C'est le dernier avatar de l’affaire Kerviel, et il pèse lourd. La Société générale va devoir s’acquitter d’un surcroît d’impôt aussi important qu’imprévu : 2,2 milliards d’euros. Jusqu’ici, elle espérait pouvoir diminuer son imposition d’autant, en retranchant de ses bénéfices les 6,3 milliards perdus par l’imprudent tradeur Jérôme Kerviel en 2008. L’administration fiscale a — discrètement mais fermement — douché les espoirs de la banque au printemps dernier.
La Générale, qui n’a pas encore contesté ce redressement en justice, n’émet « aucun commentaire sur une information couverte par le secret fiscal ». Pas plus de réaction au sein du ministère des finances.
En 2008, les spéculations de Kerviel, s’ajoutant à la crise des subprimes, s’étaient traduites pour la banque par une énorme perte fiscale : 10,8 milliards. Heureusement pour elle, la loi autorise les sociétés à déduire de leurs bénéfices — passés ou futurs — les pertes enregistrées.
La Société générale avait donc utilisé quelque 4 milliards de pertes pour se faire rembourser une somme équivalant aux impôts qu’elle avait réglés entre 2005 et 2007. En 2010, le Trésor lui avait ainsi signé un chèque de 1,3 milliard. Mais le meilleur restait à venir. Le solde de sa perte (6,9 milliards), soit à peu près le montant imputable à Kerviel, devait lui permettre d’économiser près de 2,2 milliards d’impôt sur ses bénéfices futurs.
Mais l’arrêt de la cour d’appel de Versailles prononcé le 23 septembre 2016 a tout bousculé. C’est l’absence de contrôle de la banque, estime cette dernière, qui a permis à Kerviel de jeter les milliards par les fenêtres.
Sans compter que la banque ne pouvait ignorer les actions de son trader. On se souviendra aussi que les avocat⋅e⋅s de la Société générale ont tout fait pour manipuler la justice en faveur de la SG et que la vérité a triomphé grâce à la lanceuse d'alerte Nathalie Le Roy, flic qui s'en est pris plein la tête lors de ses déclarations et qui se fait laminer par sa hiérarchie aujourd'hui encore.
Le banquier joue la montre
Or la jurisprudence du Conseil d’Etat considère qu’une perte enregistrée par une société à la suite de malversations de l’un de ses employés n’est pas fiscalement déductible si la société a concouru à cette perte par sa « carence manifeste dans l’organisation, notamment dans le domaine du contrôle interne ». Soit très exactement ce qu’avançait la cour d’appel (et, avant elle, la Banque de France, dans un rapport daté de 2008).
La sentence connue, les ministres de l’Economie et du Budget, Michel Sapin et Christian Eckert, demandent le jour même à l’administration fiscale d’« examiner les conséquences de cet arrêt sur la situation fiscale de la Société générale [afin] de préserver intégralement les intérêts de l’Etat ». Vite fait, bien fait : début novembre 2016, le fisc pond une note juridique détaillée selon laquelle la Générale n’a effectivement plus droit à sa « déduction Kerviel ». Instruction manuscrite des deux ministres : « Engagez une procédure de “rectification contradictoire”. » Pour le dire moins galamment : un redressement fiscal. Celui-ci est peaufiné pendant trois mois par les Impôts, qui le transmettent au printemps à la Société générale.
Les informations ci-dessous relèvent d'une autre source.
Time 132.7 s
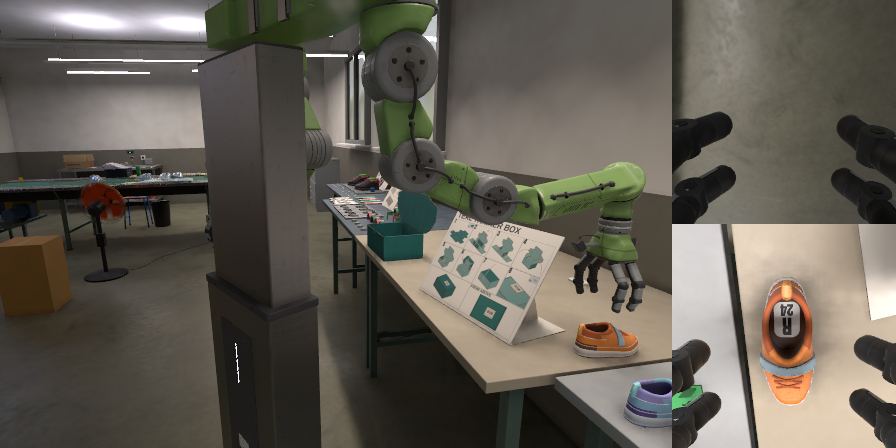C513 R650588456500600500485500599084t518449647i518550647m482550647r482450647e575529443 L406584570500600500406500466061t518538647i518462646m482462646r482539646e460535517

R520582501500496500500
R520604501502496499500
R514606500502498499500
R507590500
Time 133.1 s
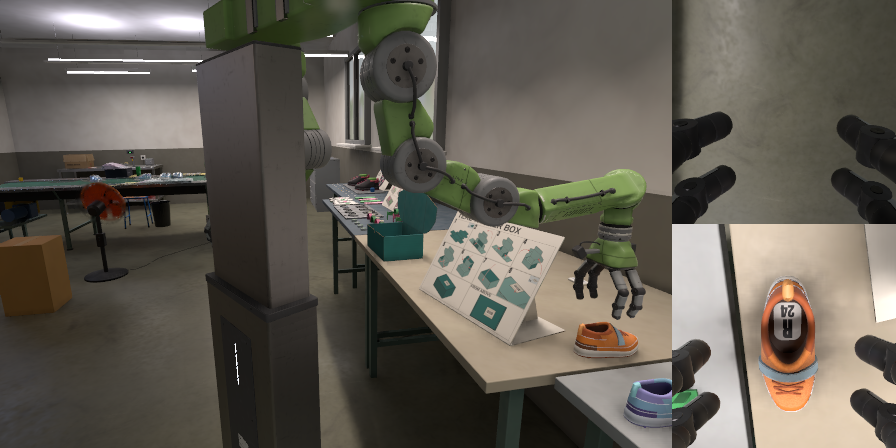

Laquelle joue la montre. Plutôt que de contester immédiatement en justice le redressement, elle a choisi d’attendre un refus clair de l’administration pour le jour où elle voudra dégonfler ses bénéfices avec son crédit d’impôt. La messe ne sera pas dite pour autant : entre la contestation du redressement devant le tribunal administratif, puis la cour administrative d’appel et, enfin, le Conseil d’Etat, cinq ans, au moins, risquent de s’écouler.
L’affaire Kerviel a encore de beaux jours devant elle.
Je vois ça positivement : le fisc et les ministres ont essayé de faire leur boulot. Affaire à suivre.
Dans le Canard enchaîné du 17 janvier 2018.